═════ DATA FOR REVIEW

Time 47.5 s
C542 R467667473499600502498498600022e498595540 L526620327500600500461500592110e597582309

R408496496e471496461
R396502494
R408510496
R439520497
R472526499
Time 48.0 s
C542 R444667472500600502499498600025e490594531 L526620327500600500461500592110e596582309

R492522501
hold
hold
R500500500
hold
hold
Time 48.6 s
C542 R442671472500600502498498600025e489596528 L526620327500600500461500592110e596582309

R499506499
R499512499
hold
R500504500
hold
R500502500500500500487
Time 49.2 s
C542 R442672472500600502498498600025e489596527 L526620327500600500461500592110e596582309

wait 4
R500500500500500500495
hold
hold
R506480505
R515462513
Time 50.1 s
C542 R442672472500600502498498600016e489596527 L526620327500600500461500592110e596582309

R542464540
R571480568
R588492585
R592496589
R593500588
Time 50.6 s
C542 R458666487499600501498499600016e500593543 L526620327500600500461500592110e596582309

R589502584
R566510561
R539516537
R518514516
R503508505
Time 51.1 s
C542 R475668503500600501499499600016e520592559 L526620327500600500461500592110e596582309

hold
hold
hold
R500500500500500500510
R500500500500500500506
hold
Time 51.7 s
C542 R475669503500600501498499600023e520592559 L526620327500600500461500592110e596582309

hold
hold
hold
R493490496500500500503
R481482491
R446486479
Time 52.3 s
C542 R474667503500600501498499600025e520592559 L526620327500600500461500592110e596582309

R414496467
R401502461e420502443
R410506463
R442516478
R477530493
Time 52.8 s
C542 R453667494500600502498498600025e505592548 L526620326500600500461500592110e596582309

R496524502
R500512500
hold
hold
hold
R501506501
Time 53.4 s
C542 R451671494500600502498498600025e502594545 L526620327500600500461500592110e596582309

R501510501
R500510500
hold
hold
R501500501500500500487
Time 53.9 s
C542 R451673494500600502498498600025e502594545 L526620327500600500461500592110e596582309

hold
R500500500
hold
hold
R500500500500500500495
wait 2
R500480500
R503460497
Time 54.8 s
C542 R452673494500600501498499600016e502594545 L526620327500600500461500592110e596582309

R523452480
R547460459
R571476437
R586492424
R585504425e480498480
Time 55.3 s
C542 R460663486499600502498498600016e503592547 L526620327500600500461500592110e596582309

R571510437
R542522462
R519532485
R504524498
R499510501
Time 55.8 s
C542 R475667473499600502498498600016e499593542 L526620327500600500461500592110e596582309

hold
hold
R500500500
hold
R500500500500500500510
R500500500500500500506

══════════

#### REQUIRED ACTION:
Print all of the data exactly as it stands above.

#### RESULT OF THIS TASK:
Time 47.5 s
C542 R467667473499600502498498600022e498595540 L526620327500600500461500592110e597582309

R408496496e471496461
R396502494
R408510496
R439520497
R472526499
Time 48.0 s
C542 R444667472500600502499498600025e490594531 L526620327500600500461500592110e596582309

R492522501
hold
hold
R500500500
hold
hold
Time 48.6 s
C542 R442671472500600502498498600025e489596528 L526620327500600500461500592110e596582309

R499506499
R499512499
hold
R500504500
hold
R500502500500500500487
Time 49.2 s
C542 R442672472500600502498498600025e489596527 L526620327500600500461500592110e596582309

wait 4
R500500500500500500495
hold
hold
R506480505
R515462513
Time 50.1 s
C542 R442672472500600502498498600016e489596527 L526620327500600500461500592110e596582309

R542464540
R571480568
R588492585
R592496589
R593500588
Time 50.6 s
C542 R458666487499600501498499600016e500593543 L526620327500600500461500592110e596582309

R589502584
R566510561
R539516537
R518514516
R503508505
Time 51.1 s
C542 R475668503500600501499499600016e520592559 L526620327500600500461500592110e596582309

hold
hold
hold
R500500500500500500510
R500500500500500500506
hold
Time 51.7 s
C542 R475669503500600501498499600023e520592559 L526620327500600500461500592110e596582309

hold
hold
hold
R493490496500500500503
R481482491
R446486479
Time 52.3 s
C542 R474667503500600501498499600025e520592559 L526620327500600500461500592110e596582309

R414496467
R401502461e420502443
R410506463
R442516478
R477530493
Time 52.8 s
C542 R453667494500600502498498600025e505592548 L526620326500600500461500592110e596582309

R496524502
R500512500
hold
hold
hold
R501506501
Time 53.4 s
C542 R451671494500600502498498600025e502594545 L526620327500600500461500592110e596582309

R501510501
R500510500
hold
hold
R501500501500500500487
Time 53.9 s
C542 R451673494500600502498498600025e502594545 L526620327500600500461500592110e596582309

hold
R500500500
hold
hold
R500500500500500500495
wait 2
R500480500
R503460497
Time 54.8 s
C542 R452673494500600501498499600016e502594545 L526620327500600500461500592110e596582309

R523452480
R547460459
R571476437
R586492424
R585504425e480498480
Time 55.3 s
C542 R460663486499600502498498600016e503592547 L526620327500600500461500592110e596582309

R571510437
R542522462
R519532485
R504524498
R499510501
Time 55.8 s
C542 R475667473499600502498498600016e499593542 L526620327500600500461500592110e596582309

hold
hold
R500500500
hold
R500500500500500500510
R500500500500500500506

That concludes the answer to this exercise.